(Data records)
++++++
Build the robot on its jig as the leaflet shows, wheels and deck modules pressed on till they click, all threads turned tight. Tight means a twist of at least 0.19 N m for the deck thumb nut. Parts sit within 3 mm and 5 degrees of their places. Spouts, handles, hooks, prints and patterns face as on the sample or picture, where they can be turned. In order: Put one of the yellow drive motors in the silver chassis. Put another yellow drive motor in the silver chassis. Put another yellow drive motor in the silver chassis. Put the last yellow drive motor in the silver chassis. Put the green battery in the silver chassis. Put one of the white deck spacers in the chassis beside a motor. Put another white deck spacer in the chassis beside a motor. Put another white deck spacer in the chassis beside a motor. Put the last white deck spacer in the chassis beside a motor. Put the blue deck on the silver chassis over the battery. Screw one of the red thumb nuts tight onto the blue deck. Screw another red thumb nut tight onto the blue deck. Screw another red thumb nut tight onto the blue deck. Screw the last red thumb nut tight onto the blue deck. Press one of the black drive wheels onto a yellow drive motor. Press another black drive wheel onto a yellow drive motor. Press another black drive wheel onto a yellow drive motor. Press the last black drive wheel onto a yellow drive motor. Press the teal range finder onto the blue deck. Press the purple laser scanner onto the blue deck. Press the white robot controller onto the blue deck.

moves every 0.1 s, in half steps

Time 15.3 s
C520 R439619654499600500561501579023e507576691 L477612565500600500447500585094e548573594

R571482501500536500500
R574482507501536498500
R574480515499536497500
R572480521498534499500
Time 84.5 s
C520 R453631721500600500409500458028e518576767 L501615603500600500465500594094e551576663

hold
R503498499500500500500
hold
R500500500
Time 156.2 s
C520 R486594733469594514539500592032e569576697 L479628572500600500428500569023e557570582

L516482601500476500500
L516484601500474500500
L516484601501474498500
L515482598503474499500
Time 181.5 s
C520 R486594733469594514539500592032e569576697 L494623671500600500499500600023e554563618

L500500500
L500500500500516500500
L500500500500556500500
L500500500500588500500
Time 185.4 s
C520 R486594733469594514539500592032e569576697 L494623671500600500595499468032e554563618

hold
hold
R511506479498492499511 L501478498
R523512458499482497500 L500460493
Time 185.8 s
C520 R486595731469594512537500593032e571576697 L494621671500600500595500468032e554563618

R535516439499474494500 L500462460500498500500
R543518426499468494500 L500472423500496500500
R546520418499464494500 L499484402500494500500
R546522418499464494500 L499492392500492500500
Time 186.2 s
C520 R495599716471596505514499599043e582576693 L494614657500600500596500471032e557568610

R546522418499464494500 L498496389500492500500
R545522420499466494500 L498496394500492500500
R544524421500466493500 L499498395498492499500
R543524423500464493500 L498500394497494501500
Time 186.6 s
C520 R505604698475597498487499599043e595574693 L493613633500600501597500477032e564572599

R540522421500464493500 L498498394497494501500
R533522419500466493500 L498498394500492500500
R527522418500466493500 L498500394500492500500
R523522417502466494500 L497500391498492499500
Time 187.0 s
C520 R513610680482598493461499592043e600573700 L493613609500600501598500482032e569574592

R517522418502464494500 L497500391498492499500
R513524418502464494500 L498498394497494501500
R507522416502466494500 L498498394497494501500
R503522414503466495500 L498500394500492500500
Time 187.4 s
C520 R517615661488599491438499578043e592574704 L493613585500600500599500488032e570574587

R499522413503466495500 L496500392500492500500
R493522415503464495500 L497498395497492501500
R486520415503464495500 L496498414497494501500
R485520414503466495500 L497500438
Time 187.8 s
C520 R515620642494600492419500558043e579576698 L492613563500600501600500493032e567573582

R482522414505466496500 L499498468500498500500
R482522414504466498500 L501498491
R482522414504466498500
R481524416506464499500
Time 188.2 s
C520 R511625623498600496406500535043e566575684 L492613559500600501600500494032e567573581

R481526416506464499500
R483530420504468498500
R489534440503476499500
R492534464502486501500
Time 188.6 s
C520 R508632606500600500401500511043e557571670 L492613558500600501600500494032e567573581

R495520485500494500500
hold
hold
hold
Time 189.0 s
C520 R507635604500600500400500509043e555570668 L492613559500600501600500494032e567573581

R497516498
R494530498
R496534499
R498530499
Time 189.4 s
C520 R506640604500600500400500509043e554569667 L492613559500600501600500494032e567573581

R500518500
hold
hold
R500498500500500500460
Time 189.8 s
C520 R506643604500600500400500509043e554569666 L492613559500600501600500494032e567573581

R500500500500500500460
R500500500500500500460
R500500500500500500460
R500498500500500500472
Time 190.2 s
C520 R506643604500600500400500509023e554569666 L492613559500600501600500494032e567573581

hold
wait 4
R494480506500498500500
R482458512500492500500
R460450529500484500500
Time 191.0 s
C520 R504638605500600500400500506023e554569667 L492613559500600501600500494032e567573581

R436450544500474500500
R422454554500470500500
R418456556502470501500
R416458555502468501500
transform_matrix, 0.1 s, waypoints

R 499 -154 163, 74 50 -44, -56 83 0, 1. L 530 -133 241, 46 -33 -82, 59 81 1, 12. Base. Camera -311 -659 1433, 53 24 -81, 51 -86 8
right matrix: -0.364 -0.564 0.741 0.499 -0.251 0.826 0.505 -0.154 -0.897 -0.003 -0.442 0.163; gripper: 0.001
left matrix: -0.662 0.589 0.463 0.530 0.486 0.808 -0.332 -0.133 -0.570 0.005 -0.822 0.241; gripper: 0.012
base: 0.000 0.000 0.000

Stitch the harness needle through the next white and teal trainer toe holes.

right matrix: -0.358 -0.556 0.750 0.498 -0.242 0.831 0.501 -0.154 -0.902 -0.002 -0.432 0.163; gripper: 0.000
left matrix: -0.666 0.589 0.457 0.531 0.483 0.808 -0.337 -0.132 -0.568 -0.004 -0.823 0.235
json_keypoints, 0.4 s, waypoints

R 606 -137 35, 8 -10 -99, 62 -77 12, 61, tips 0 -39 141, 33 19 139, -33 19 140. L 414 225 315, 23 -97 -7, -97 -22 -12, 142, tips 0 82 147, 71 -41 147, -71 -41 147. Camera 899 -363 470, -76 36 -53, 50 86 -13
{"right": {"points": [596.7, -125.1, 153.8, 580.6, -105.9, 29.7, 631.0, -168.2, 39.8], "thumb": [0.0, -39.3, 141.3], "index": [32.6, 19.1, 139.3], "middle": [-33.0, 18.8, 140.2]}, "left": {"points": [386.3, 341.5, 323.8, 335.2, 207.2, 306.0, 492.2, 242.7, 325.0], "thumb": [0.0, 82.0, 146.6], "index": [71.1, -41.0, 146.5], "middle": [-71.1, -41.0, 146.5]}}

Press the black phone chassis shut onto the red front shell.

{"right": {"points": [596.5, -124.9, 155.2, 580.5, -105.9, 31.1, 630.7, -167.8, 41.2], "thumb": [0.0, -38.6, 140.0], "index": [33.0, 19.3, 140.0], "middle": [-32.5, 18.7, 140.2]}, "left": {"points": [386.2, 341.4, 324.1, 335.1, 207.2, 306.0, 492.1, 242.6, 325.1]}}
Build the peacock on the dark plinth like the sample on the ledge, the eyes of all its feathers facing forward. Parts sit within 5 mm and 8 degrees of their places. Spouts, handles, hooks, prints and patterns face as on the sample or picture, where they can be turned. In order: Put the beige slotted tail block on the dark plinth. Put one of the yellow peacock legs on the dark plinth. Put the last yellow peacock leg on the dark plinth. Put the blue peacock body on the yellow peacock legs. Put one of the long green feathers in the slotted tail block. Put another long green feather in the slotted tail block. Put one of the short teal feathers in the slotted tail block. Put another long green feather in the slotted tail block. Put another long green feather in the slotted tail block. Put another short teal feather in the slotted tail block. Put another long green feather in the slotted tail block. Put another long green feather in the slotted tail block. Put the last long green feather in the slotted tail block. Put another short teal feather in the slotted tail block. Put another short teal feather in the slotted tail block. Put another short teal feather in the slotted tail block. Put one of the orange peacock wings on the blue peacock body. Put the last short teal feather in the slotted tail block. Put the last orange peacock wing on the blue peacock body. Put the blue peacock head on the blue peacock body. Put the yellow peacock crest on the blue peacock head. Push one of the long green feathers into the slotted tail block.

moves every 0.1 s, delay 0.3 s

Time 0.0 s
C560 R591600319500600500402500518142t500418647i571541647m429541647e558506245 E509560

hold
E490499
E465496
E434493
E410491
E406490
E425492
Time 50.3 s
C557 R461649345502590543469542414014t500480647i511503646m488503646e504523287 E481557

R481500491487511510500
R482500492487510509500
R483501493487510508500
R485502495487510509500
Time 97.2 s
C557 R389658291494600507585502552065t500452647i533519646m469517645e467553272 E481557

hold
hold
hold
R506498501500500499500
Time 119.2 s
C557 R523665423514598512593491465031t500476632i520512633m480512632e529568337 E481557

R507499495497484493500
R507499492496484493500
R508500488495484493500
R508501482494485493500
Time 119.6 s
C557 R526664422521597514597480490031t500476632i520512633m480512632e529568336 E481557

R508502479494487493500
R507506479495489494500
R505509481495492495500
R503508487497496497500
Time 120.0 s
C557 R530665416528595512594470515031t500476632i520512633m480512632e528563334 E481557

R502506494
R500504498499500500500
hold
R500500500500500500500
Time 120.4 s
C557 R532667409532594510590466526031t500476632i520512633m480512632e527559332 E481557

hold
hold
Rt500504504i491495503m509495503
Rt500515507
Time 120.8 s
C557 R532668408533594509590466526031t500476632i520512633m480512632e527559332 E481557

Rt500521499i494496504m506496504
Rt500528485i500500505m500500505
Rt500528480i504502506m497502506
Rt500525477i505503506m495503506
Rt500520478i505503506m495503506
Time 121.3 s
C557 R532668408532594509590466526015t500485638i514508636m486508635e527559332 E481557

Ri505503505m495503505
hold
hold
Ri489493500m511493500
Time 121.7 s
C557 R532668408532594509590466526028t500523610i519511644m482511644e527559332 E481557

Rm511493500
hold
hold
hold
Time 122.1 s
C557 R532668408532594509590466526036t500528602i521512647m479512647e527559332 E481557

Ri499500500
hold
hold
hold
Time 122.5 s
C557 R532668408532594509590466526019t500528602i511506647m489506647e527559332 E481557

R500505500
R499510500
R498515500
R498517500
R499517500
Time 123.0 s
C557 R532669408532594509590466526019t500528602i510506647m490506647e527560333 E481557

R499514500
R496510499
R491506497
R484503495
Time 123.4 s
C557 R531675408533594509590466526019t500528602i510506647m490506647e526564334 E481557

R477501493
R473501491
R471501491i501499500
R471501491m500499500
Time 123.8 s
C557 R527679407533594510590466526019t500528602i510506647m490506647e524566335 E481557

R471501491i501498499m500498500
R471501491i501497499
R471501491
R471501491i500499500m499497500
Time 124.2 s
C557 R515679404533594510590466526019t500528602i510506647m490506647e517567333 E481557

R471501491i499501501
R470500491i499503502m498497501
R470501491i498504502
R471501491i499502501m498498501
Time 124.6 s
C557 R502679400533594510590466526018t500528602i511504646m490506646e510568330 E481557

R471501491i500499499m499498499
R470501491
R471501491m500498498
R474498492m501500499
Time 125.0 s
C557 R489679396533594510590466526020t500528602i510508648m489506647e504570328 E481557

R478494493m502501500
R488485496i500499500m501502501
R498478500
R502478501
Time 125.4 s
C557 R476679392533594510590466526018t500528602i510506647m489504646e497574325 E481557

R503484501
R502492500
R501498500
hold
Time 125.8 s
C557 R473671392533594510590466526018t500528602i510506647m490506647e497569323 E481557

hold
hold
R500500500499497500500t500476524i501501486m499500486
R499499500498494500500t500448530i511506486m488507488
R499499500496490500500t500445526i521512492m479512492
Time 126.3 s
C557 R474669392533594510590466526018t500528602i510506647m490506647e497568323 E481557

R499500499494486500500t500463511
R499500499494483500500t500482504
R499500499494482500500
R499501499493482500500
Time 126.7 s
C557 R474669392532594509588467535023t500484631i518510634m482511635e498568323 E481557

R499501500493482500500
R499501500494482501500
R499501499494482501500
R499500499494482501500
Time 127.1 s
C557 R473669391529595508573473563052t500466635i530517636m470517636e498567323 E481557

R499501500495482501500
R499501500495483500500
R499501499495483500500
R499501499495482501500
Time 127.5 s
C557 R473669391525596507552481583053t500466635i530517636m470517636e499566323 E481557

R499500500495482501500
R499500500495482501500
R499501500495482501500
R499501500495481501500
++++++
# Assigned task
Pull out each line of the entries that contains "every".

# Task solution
moves every 0.1 s, in half steps
moves every 0.1 s, delay 0.3 s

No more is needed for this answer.